Here’s a weird way to use diffusion: imagine you want to train a robot (potentially a high-dimensional one) to perform various tasks that it needs sensors to complete. For example, maybe the robot is a bimanual manipulator, meaning that it’s a system of two robotic arms with grippers attached. It has access to an image of the current workspace and its current joint state, and needs to unscrew the cap from a water bottle. If each arm is 7dof and each gripper is 1dof, then the control space is 16-dimensional. If an “action” is 10 time-sampled control vectors over the next couple of seconds, then the action space is 160-dimensional, which is pretty small relative to other things diffusion policies are good at (like 1024x1024 images - a $10^{20}$-dimensional space). In fact, it’s also useful in practice to predict both the states and actions simultaneously as in Diffuser; this doubles the size of your output vector (unless, of course, your action space is a trajectory through state space!), but that’s still totally fine.

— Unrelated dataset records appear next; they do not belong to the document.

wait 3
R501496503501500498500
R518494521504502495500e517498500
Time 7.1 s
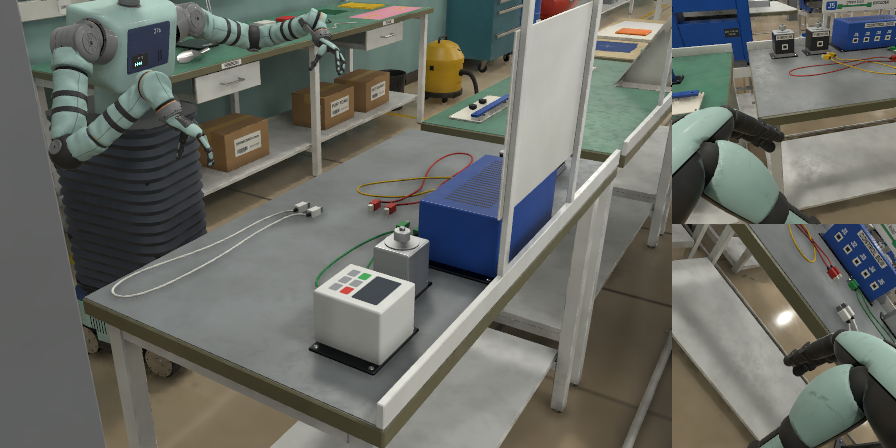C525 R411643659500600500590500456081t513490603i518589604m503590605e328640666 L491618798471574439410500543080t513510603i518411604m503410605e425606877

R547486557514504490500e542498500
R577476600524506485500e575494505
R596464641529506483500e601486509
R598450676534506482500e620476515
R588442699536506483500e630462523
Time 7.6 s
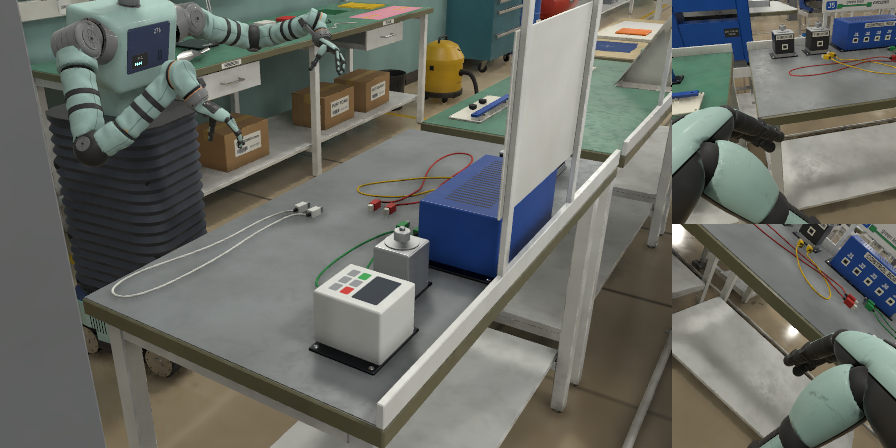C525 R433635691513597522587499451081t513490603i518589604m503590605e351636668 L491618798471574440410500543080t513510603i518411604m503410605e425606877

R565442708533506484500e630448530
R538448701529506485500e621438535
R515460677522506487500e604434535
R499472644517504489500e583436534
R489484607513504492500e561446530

One thing you might notice about this task is that the space of correct policies is multimodal (at least bimodal, since you can imagine gripping the bottle with either gripper and using the other one to unscrew the cap). An “average” of these modes, where each hand tries to compromise between grasping the bottle and grasping the cap, will clearly not work. This is a similar problem to the most common failure mode of image generation prior to high quality diffusion! Images tended to look smoothed-out and maybe blurry - they were a good average representation of the class of thing they were trying to portray, but didn’t look like any particular member of that class.

Architectures here tend to be very simple, as usual. 1-D CNNs and transformers (like 2 layers) are both common. Diffusion Policies claims that transformer-based architectures sometimes produce slightly smoother trajectories, but CNNs are less sensitive to hyperparameters. I’d like to promote Diffusion Policies as a paper that’s applied this technique very successfully in the real world. Old labmates have used it in manipulation tasks and confirmed that it actually does work quite well.